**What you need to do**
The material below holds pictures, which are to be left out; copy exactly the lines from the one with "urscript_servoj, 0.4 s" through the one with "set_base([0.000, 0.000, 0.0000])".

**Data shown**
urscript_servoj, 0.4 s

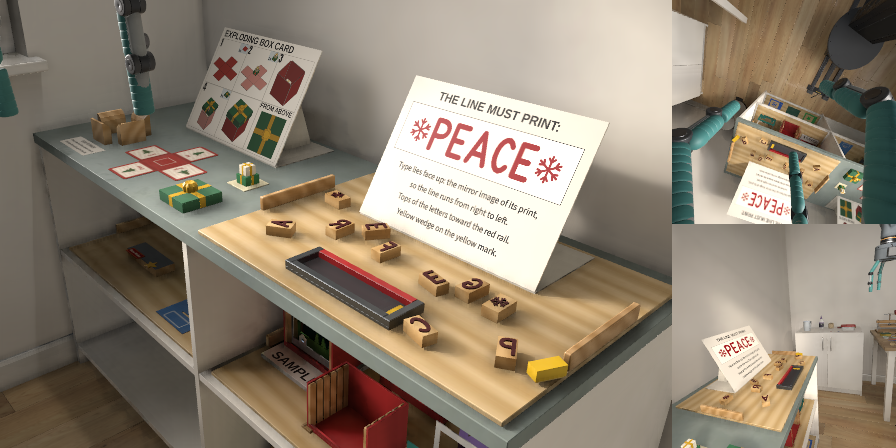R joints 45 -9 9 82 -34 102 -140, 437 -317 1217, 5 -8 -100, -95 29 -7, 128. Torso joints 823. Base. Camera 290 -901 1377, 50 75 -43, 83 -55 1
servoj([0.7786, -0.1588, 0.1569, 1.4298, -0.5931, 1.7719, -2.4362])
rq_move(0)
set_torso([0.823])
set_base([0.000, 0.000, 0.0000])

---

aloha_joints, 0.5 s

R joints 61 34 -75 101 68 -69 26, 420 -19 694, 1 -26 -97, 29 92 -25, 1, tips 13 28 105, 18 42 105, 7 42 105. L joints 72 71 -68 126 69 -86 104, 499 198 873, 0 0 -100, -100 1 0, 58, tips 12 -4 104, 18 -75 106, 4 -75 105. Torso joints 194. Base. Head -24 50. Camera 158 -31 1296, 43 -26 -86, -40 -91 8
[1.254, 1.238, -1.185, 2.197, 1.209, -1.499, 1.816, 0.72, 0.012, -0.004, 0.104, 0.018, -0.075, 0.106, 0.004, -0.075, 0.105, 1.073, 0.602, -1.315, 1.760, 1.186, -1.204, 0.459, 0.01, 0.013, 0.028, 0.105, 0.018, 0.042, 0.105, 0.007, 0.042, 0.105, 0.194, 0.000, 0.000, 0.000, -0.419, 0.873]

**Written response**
urscript_servoj, 0.4 s

R joints 45 -9 9 82 -34 102 -140, 437 -317 1217, 5 -8 -100, -95 29 -7, 128. Torso joints 823. Base. Camera 290 -901 1377, 50 75 -43, 83 -55 1
servoj([0.7786, -0.1588, 0.1569, 1.4298, -0.5931, 1.7719, -2.4362])
rq_move(0)
set_torso([0.823])
set_base([0.000, 0.000, 0.0000])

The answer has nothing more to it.